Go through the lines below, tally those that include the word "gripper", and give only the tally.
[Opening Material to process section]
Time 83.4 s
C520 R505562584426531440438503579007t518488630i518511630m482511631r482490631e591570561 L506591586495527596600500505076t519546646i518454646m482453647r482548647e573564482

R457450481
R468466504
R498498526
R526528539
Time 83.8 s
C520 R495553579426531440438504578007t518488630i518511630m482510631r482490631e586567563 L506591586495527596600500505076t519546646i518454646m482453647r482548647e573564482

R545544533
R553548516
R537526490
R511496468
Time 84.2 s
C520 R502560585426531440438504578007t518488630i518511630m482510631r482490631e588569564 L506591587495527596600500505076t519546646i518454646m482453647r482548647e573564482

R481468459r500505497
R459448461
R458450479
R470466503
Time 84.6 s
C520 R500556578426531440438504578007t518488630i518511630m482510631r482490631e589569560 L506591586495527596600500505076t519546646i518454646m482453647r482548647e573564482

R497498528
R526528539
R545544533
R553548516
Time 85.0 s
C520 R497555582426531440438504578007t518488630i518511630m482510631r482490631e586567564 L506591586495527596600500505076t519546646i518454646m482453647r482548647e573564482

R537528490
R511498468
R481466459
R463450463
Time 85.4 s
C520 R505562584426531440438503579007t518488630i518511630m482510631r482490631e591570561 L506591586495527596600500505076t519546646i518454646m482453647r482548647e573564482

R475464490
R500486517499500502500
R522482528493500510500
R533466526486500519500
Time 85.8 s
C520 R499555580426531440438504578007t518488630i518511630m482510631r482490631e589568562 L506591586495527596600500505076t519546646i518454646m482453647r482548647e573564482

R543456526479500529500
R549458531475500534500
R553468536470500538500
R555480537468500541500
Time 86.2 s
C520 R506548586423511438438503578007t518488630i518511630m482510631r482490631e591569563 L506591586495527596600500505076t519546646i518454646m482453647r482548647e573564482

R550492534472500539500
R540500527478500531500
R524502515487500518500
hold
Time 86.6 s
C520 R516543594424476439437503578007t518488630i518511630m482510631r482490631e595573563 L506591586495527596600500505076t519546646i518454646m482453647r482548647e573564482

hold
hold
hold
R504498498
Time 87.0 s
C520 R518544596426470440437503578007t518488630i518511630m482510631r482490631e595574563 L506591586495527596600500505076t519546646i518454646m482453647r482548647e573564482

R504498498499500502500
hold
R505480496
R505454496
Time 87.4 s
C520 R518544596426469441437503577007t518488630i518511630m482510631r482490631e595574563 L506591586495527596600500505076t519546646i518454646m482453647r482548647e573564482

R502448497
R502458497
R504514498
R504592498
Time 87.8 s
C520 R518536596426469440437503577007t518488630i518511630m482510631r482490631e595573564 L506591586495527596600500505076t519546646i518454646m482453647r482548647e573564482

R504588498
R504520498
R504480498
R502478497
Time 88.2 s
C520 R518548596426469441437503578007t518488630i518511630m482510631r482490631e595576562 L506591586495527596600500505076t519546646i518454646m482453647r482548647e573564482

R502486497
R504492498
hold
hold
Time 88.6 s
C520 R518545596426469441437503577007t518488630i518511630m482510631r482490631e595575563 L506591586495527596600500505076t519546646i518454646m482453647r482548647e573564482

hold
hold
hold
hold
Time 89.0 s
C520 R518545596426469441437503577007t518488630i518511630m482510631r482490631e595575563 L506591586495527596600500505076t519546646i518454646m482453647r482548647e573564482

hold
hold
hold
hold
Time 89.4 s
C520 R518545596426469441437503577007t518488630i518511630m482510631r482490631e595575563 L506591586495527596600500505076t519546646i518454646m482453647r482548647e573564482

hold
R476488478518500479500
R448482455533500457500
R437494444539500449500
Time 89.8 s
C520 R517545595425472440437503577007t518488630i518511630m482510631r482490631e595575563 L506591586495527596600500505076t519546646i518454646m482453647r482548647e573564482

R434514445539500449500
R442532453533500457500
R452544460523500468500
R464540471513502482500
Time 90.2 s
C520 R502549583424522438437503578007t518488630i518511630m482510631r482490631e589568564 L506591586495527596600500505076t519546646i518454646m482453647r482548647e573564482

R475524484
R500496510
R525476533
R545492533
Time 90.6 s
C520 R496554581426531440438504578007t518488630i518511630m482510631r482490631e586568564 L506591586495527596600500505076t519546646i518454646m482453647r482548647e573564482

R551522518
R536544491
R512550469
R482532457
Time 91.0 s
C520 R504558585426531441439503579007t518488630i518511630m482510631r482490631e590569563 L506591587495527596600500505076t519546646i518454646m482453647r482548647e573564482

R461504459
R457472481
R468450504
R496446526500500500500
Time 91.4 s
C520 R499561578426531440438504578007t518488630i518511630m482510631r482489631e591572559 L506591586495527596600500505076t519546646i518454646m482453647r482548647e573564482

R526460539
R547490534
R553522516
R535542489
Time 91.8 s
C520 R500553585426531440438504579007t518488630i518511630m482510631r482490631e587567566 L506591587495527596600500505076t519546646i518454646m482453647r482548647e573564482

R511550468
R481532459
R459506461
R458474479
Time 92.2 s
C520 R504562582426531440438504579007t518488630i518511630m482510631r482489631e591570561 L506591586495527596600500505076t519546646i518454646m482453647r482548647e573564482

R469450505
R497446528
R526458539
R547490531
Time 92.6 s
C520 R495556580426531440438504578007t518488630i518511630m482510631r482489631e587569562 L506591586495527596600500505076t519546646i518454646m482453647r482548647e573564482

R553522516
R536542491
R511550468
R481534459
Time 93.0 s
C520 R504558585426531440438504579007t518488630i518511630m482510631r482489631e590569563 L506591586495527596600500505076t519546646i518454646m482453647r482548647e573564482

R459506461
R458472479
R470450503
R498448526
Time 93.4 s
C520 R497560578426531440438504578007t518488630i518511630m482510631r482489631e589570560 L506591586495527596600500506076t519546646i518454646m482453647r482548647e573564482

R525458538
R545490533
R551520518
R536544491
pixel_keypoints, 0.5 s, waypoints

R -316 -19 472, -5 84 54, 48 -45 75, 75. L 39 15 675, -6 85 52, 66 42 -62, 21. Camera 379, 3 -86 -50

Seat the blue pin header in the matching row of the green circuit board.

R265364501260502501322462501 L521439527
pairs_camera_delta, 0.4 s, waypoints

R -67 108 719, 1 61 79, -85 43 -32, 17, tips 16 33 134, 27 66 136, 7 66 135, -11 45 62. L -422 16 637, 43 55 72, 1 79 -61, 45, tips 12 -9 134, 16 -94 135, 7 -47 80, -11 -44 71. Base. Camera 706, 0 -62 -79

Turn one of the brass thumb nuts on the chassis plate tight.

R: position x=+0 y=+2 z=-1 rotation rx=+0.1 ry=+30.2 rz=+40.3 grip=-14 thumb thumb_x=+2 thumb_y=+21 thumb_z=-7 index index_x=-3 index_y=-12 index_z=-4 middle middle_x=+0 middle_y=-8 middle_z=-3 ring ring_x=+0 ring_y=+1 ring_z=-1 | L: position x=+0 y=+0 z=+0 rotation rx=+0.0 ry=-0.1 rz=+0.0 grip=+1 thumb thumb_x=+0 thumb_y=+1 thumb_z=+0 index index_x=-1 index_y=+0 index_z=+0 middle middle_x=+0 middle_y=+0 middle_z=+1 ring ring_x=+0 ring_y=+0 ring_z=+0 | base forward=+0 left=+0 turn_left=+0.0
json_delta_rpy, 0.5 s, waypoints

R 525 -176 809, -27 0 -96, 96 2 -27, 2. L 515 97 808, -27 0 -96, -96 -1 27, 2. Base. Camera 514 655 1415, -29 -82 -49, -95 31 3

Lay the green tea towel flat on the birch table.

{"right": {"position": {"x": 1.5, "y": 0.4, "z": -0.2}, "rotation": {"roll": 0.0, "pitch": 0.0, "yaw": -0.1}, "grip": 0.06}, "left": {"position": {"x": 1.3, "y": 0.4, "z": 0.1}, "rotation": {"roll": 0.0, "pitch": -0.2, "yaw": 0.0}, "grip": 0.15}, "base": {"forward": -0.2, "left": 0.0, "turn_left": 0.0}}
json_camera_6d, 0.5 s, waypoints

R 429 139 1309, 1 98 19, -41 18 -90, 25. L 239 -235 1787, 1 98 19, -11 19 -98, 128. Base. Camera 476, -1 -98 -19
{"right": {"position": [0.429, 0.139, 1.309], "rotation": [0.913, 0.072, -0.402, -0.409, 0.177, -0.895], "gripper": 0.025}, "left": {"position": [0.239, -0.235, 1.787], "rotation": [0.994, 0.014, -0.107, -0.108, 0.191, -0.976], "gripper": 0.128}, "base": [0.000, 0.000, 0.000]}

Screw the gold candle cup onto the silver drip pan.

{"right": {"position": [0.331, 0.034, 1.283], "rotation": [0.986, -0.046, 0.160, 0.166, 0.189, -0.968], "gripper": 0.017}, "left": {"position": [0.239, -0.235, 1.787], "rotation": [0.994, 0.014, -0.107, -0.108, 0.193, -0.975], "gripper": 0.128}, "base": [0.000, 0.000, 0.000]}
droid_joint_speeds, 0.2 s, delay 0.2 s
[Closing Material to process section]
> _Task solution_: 2